Using the Nernst equation, determine the diluted concentration for both cells. Show your work.
Given that [Cu2+] and [Zn2+] are both 2M.
Note: I know that the nernst equation is
E= E*cell=(-0.0592 V/n)log Q
where Q in this case are [Sn2+]/[Cu2+] and [Zn2+]/[Sn2+].
I think that the E*cell = 0.30 for a)... but I am unsure of what the number for E is... I think the goal for part a) is to solve for [Sn2+] diluted and that in order to solve for it, the whole equation needs to be set equal to a number E that I am unsure of....
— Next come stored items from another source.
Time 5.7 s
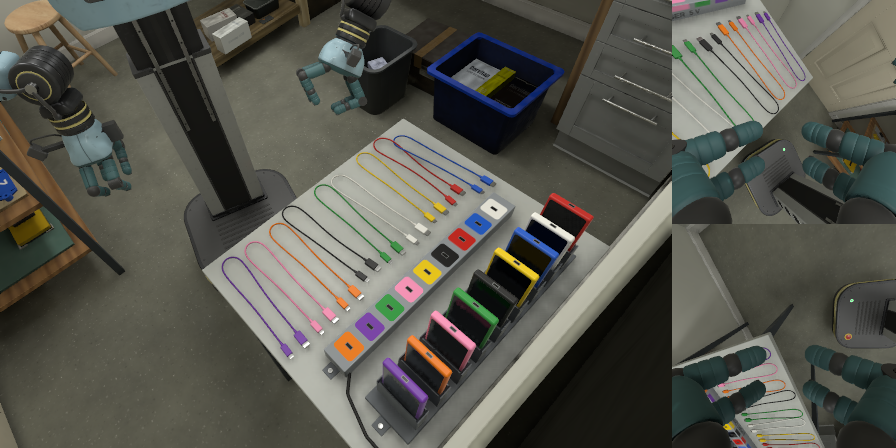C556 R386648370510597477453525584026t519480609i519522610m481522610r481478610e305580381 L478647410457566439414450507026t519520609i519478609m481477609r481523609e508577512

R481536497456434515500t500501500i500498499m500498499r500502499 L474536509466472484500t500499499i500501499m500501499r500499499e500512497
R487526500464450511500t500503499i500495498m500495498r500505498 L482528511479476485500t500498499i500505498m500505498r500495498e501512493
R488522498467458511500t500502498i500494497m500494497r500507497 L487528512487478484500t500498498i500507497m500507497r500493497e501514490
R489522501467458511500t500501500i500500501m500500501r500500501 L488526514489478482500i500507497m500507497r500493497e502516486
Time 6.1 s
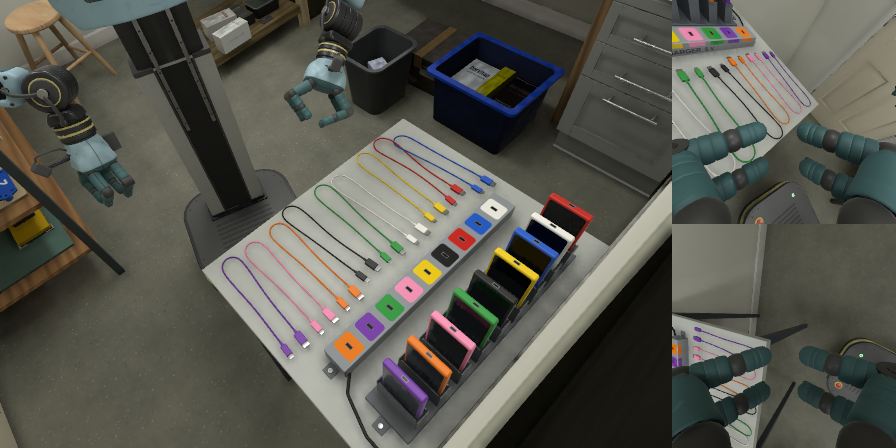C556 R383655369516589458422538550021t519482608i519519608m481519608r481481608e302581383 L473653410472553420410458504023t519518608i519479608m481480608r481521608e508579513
Are my thought processes correct?
a) Sn| Sn2+(diluted)||Cu2+|Cu
b) Zn| Zn2+ ||Sn2+(diluted)|Sn
see above
Yes, your thought processes are correct. To solve for the diluted concentration of Sn2+ in both cells using the Nernst equation, you will need to consider the cell potentials and the concentrations of the ions involved.
For part a), the cell reaction is Sn|Sn2+(diluted)||Cu2+|Cu. Assuming that the cell potential, E*cell, is 0.30 V, you can set up the Nernst equation as follows:
E = E*cell - (0.0592 V/n) * log(Q)
Here, Q represents the reaction quotient, which is the ratio of the product concentrations to the reactant concentrations. In this case, the reactant is Sn2+ and the product is Cu2+. The Nernst equation can be rewritten as:
E = 0.30 V - (0.0592 V/2) * log([Cu2+]/[Sn2+])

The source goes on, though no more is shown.